One or two more things that could give EW alpha
There is another valve, the mitral, which has many more patients in need of repair or replacement than the aortic valve. At its December 2018 Investor Conference, EW devoted a presentation to its upcoming testing and early roll-out of its "TMTT" devices - Transcatheter Mitral & Tricuspid Therapies. The playback did not work, so I'm relying on the slides only plus other knowledge of the techniques. EW expects this market to explode from small in 2019, to $1+ B in 2021, to $3 B in 2024.
Slide 4 shows the US prevalence of AS at 1.2 MM patients and mitral/tricuspid disease (combined) at 4.5 MM. I do not know the breakdown between mitral disease, which is much more serious to the patient, versus tricuspid disease. In any case, it's a large market, and greatly under-served by current surgical and medical techniques. EW expects to generate $40 MM in revenue from its TMTT segment this year, but much more going forward.
No guarantees here, but past performance suggests to me to bet on EW becoming the leader in TMTT.

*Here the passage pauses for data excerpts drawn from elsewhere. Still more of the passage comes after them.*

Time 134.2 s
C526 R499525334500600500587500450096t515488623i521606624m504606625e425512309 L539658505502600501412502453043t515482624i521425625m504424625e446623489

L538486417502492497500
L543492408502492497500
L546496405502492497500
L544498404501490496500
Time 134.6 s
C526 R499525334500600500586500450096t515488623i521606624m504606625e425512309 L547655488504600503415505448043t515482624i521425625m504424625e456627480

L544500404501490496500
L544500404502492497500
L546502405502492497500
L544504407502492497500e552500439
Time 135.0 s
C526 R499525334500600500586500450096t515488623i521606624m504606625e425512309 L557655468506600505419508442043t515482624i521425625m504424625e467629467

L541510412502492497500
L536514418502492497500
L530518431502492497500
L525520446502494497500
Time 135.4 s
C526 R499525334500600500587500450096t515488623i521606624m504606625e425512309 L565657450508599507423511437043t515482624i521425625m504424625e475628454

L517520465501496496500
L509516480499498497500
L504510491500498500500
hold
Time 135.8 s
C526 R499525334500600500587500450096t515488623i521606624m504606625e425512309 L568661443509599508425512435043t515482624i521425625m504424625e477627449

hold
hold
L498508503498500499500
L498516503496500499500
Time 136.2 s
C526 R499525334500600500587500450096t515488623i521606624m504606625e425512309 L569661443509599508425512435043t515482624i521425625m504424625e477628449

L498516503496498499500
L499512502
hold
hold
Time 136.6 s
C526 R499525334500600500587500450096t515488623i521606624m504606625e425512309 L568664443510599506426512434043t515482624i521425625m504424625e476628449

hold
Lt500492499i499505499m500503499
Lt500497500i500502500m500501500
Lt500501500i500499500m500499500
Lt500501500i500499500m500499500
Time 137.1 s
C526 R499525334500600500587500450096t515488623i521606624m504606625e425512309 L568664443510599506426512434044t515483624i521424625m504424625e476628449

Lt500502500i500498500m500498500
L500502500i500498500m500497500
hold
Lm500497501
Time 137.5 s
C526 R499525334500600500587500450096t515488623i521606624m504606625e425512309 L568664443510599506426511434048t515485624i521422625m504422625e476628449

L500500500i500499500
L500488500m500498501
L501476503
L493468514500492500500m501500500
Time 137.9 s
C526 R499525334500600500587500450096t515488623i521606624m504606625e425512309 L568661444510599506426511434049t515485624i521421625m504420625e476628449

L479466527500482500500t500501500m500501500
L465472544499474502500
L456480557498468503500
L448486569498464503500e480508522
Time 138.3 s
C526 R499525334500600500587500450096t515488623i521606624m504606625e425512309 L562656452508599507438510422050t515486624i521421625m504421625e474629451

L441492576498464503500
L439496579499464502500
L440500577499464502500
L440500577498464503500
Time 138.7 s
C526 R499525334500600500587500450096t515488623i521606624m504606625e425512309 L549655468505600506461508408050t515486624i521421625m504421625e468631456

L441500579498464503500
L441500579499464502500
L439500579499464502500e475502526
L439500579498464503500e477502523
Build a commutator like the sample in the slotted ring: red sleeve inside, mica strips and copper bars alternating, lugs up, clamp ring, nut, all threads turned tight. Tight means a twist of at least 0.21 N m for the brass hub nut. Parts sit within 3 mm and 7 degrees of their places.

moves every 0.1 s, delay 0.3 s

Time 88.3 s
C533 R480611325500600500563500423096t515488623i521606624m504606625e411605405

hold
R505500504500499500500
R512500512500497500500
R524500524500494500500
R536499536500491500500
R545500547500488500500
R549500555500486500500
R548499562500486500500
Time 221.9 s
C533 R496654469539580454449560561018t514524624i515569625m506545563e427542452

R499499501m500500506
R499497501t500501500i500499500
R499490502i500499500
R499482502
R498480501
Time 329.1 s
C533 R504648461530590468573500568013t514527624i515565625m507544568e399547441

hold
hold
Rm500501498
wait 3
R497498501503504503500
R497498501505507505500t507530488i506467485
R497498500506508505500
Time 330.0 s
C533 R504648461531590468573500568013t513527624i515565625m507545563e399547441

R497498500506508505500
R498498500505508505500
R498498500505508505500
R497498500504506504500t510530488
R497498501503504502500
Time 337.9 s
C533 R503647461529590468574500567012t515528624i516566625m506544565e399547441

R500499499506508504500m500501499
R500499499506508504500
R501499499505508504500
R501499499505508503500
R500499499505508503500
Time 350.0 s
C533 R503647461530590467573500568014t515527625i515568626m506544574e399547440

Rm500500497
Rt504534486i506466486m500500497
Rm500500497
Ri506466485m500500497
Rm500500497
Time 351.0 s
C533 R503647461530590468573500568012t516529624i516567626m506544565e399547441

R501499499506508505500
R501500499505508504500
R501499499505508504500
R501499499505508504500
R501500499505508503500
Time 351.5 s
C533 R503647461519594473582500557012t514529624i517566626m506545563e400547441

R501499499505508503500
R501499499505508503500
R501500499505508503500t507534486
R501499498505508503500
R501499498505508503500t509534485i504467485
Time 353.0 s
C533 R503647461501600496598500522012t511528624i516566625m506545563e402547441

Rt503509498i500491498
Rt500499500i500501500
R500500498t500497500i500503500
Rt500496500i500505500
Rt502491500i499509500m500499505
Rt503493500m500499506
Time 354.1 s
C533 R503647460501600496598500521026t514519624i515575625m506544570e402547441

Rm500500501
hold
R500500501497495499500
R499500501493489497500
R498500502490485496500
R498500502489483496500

Before summing up, a comment on risk.
Risks to consider
The industry is highly litigious. It seems as though most years, EW is either receiving or paying money from patent suits. EW also grows via acquisition as well as internally, which may add risk. The very high relative P/E (using GAAP or non-GAAP) is a clear investment risk. Please see the company's disclosures in its SEC filings for a much fuller review of risks to investing in EW.
Concluding comments - can EW be an undervalued high P/E name?
Normally, 60-year-old companies such as EW do not merit very high P/Es. But, EW just might be an exception. EW is a very focused company. Unlike some of its competitors, it delivers its aortic valves via catheters, but does not compete in the angiogram/angioplasty market. For us investors, that means that if it can continue growing its TAVR business well into double-digit rates, and can ramp the TMTT business at very rapid rates, I estimate that 15%+ CAGR revenue growth could occur for many years, say 10-20 years. (The upper part of that time frame does assume growing global prosperity.)
In addition, the surgical valve business could hold somewhat stable, declining in developed markets but growing in other regions. So, that could be an important cash cow.
Finally, the critical care business, which involves many different products, could continue growing at, say, a 7% rate due to global expansion and EW's limited focus on CV products and critical care instrumentation. One longer-term potential upside from the critical care division could come from home monitoring of patients, which one day could become a big business rather than an over-hyped one.
EW has come down off its high in this latest healthcare (XLV) scare and more recent general market sell-off. As I very gradually back away from portfolios highly overweighted to bonds, I am comfortable dipping more deeply into healthcare stocks, especially given how impervious they are to trade wars and recession fears. While sticking with various names in need of chart repair, I prefer to put new money into stronger charts, and EW fits that bill. The single major risk I see is valuation. If the TMTT segment comes through as I hope, and TAVR continues its global ascendancy, EW's compound EPS growth could be durable and strong enough to reward the investor who enters around Monday's close, just above $178. As always, competition is fierce, and there are no guarantees. Patience may be a real virtue with this stock.
Thanks for reading and sharing any comments you wish to contribute.
Submitted Monday night.
Disclosure: I am/we are long EW,SPY. I wrote this article myself, and it expresses my own opinions. I am not receiving compensation for it (other than from Seeking Alpha). I have no business relationship with any company whose stock is mentioned in this article.
Additional disclosure: Not investment advice. I am not an investment adviser.